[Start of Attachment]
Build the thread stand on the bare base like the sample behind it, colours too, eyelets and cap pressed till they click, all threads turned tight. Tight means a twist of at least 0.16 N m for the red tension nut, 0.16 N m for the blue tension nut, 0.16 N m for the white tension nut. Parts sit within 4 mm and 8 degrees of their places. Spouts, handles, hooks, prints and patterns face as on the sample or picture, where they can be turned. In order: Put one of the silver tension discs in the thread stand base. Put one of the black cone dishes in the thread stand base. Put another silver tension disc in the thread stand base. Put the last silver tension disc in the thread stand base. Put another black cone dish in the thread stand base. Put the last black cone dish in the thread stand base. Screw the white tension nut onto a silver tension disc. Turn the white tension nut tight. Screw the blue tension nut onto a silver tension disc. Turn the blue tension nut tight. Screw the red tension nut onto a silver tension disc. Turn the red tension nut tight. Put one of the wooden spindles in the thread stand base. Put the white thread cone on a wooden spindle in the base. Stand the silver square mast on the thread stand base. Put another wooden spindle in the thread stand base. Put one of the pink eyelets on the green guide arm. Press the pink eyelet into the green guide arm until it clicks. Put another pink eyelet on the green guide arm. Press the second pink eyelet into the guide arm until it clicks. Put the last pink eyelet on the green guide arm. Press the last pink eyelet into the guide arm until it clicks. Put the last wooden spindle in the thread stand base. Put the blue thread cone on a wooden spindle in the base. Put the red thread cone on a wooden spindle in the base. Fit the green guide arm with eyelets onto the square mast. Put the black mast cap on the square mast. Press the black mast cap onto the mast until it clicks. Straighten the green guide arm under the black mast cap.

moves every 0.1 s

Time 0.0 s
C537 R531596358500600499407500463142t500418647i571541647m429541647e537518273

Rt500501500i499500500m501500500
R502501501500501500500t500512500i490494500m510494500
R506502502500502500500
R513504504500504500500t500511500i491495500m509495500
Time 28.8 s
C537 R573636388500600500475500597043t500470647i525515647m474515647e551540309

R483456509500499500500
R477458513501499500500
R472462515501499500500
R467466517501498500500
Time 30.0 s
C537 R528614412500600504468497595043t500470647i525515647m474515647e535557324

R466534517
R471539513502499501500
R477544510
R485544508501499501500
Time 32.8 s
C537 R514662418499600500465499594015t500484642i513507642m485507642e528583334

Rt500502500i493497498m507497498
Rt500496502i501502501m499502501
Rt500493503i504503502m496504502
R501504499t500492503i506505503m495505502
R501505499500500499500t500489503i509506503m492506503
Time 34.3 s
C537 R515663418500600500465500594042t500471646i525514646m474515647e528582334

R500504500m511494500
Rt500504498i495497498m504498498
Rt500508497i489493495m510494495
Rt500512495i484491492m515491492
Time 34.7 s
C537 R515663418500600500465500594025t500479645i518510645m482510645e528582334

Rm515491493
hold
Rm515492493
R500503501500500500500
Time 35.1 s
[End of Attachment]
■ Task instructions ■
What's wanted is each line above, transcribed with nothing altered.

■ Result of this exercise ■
Build the thread stand on the bare base like the sample behind it, colours too, eyelets and cap pressed till they click, all threads turned tight. Tight means a twist of at least 0.16 N m for the red tension nut, 0.16 N m for the blue tension nut, 0.16 N m for the white tension nut. Parts sit within 4 mm and 8 degrees of their places. Spouts, handles, hooks, prints and patterns face as on the sample or picture, where they can be turned. In order: Put one of the silver tension discs in the thread stand base. Put one of the black cone dishes in the thread stand base. Put another silver tension disc in the thread stand base. Put the last silver tension disc in the thread stand base. Put another black cone dish in the thread stand base. Put the last black cone dish in the thread stand base. Screw the white tension nut onto a silver tension disc. Turn the white tension nut tight. Screw the blue tension nut onto a silver tension disc. Turn the blue tension nut tight. Screw the red tension nut onto a silver tension disc. Turn the red tension nut tight. Put one of the wooden spindles in the thread stand base. Put the white thread cone on a wooden spindle in the base. Stand the silver square mast on the thread stand base. Put another wooden spindle in the thread stand base. Put one of the pink eyelets on the green guide arm. Press the pink eyelet into the green guide arm until it clicks. Put another pink eyelet on the green guide arm. Press the second pink eyelet into the guide arm until it clicks. Put the last pink eyelet on the green guide arm. Press the last pink eyelet into the guide arm until it clicks. Put the last wooden spindle in the thread stand base. Put the blue thread cone on a wooden spindle in the base. Put the red thread cone on a wooden spindle in the base. Fit the green guide arm with eyelets onto the square mast. Put the black mast cap on the square mast. Press the black mast cap onto the mast until it clicks. Straighten the green guide arm under the black mast cap.

moves every 0.1 s

Time 0.0 s
C537 R531596358500600499407500463142t500418647i571541647m429541647e537518273

Rt500501500i499500500m501500500
R502501501500501500500t500512500i490494500m510494500
R506502502500502500500
R513504504500504500500t500511500i491495500m509495500
Time 28.8 s
C537 R573636388500600500475500597043t500470647i525515647m474515647e551540309

R483456509500499500500
R477458513501499500500
R472462515501499500500
R467466517501498500500
Time 30.0 s
C537 R528614412500600504468497595043t500470647i525515647m474515647e535557324

R466534517
R471539513502499501500
R477544510
R485544508501499501500
Time 32.8 s
C537 R514662418499600500465499594015t500484642i513507642m485507642e528583334

Rt500502500i493497498m507497498
Rt500496502i501502501m499502501
Rt500493503i504503502m496504502
R501504499t500492503i506505503m495505502
R501505499500500499500t500489503i509506503m492506503
Time 34.3 s
C537 R515663418500600500465500594042t500471646i525514646m474515647e528582334

R500504500m511494500
Rt500504498i495497498m504498498
Rt500508497i489493495m510494495
Rt500512495i484491492m515491492
Time 34.7 s
C537 R515663418500600500465500594025t500479645i518510645m482510645e528582334

Rm515491493
hold
Rm515492493
R500503501500500500500
Time 35.1 s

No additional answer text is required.